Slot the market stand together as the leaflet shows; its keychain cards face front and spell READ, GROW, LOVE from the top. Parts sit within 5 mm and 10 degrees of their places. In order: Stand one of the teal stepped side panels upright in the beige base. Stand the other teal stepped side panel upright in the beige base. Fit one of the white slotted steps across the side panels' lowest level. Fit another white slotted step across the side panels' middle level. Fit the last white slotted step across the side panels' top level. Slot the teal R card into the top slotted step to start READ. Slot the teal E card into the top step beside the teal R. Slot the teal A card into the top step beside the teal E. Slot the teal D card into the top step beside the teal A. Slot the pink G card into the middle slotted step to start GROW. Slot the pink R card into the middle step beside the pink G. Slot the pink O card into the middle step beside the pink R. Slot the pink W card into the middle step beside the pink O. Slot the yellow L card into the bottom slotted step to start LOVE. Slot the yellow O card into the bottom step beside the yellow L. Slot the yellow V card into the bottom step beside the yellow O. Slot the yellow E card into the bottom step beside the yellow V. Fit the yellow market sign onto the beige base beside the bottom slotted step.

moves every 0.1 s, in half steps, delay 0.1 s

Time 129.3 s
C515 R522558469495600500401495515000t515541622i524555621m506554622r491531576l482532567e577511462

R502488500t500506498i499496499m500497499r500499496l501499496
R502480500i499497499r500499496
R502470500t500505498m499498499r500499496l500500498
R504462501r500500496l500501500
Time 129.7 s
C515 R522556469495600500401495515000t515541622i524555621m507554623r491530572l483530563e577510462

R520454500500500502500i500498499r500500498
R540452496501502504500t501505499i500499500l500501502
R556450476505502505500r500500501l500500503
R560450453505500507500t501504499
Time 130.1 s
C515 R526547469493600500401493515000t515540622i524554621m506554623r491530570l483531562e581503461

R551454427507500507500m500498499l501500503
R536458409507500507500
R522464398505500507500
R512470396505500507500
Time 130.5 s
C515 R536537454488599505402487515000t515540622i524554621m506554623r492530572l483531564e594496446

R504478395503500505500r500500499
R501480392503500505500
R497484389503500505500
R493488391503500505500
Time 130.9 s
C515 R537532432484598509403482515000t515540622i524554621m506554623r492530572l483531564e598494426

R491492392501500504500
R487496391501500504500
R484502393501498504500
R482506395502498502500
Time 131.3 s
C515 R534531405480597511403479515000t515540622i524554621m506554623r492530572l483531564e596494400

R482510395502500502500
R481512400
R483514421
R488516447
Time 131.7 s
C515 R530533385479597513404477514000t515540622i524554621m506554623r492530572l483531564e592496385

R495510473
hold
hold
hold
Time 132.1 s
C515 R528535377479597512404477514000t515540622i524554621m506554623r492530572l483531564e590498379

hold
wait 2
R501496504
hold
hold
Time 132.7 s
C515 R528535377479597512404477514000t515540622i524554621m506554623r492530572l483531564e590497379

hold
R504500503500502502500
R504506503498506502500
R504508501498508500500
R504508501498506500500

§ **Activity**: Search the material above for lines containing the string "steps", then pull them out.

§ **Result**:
Slot the market stand together as the leaflet shows; its keychain cards face front and spell READ, GROW, LOVE from the top. Parts sit within 5 mm and 10 degrees of their places. In order: Stand one of the teal stepped side panels upright in the beige base. Stand the other teal stepped side panel upright in the beige base. Fit one of the white slotted steps across the side panels' lowest level. Fit another white slotted step across the side panels' middle level. Fit the last white slotted step across the side panels' top level. Slot the teal R card into the top slotted step to start READ. Slot the teal E card into the top step beside the teal R. Slot the teal A card into the top step beside the teal E. Slot the teal D card into the top step beside the teal A. Slot the pink G card into the middle slotted step to start GROW. Slot the pink R card into the middle step beside the pink G. Slot the pink O card into the middle step beside the pink R. Slot the pink W card into the middle step beside the pink O. Slot the yellow L card into the bottom slotted step to start LOVE. Slot the yellow O card into the bottom step beside the yellow L. Slot the yellow V card into the bottom step beside the yellow O. Slot the yellow E card into the bottom step beside the yellow V. Fit the yellow market sign onto the beige base beside the bottom slotted step.
moves every 0.1 s, in half steps, delay 0.1 s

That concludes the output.